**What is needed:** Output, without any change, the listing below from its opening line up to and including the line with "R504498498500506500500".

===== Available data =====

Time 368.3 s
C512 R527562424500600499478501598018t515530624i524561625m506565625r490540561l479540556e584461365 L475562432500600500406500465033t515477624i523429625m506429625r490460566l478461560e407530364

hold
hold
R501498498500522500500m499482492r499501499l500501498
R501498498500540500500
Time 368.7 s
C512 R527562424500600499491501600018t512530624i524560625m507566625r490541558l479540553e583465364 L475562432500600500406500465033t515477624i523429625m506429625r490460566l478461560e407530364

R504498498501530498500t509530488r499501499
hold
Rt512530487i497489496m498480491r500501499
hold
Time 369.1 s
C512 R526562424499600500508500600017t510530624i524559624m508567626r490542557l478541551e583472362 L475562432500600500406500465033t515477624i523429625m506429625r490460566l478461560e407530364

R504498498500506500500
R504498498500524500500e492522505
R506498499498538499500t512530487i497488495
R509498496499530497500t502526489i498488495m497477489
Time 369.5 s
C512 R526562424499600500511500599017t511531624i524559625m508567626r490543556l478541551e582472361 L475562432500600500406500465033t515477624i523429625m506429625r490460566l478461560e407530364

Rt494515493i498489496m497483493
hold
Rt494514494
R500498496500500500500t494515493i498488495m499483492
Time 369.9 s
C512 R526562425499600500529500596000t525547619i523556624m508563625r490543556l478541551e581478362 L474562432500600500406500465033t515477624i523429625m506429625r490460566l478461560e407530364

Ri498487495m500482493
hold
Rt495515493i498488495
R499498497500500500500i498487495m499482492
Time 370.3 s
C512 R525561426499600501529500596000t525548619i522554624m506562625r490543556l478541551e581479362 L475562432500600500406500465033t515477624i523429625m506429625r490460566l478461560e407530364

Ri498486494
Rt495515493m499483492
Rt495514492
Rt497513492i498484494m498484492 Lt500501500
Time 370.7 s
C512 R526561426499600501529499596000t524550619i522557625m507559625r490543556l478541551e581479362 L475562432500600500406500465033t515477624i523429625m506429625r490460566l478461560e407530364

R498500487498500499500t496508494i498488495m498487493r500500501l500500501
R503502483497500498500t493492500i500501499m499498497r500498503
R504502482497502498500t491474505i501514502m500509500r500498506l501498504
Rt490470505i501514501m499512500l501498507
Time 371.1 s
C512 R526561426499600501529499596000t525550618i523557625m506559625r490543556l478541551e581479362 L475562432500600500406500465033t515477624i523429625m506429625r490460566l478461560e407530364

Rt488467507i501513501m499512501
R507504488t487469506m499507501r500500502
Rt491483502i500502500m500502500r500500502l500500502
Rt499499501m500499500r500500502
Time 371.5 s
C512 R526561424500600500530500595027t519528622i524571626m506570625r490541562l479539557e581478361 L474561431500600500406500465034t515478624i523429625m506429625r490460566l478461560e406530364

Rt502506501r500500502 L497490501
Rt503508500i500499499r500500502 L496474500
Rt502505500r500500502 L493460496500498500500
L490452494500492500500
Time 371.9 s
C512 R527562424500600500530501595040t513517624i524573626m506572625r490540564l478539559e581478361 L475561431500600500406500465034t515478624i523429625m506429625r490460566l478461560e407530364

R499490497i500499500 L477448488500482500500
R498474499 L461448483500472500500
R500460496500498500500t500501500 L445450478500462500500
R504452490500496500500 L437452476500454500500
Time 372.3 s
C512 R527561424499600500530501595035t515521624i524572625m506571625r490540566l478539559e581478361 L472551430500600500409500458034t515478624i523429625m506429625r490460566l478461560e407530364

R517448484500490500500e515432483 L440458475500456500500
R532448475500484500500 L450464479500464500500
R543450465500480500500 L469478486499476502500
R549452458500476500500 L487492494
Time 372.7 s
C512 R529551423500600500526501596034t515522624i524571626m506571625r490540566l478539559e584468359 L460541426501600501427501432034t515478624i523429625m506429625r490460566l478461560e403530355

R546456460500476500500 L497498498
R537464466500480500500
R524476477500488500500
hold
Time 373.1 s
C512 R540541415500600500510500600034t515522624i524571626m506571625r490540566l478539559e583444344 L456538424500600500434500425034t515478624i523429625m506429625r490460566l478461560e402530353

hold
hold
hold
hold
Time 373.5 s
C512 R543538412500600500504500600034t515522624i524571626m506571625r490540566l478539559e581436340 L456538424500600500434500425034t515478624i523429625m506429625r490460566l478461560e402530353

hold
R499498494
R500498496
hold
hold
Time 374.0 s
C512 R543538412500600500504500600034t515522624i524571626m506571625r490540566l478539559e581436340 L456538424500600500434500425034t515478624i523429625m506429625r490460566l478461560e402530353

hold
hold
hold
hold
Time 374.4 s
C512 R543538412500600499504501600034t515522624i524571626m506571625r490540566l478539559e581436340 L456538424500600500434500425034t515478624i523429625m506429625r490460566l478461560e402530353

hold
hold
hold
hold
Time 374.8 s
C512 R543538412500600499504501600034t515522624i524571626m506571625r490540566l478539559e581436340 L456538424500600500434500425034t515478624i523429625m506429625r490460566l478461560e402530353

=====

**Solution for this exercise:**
Time 368.3 s
C512 R527562424500600499478501598018t515530624i524561625m506565625r490540561l479540556e584461365 L475562432500600500406500465033t515477624i523429625m506429625r490460566l478461560e407530364

hold
hold
R501498498500522500500m499482492r499501499l500501498
R501498498500540500500
Time 368.7 s
C512 R527562424500600499491501600018t512530624i524560625m507566625r490541558l479540553e583465364 L475562432500600500406500465033t515477624i523429625m506429625r490460566l478461560e407530364

R504498498501530498500t509530488r499501499
hold
Rt512530487i497489496m498480491r500501499
hold
Time 369.1 s
C512 R526562424499600500508500600017t510530624i524559624m508567626r490542557l478541551e583472362 L475562432500600500406500465033t515477624i523429625m506429625r490460566l478461560e407530364

R504498498500506500500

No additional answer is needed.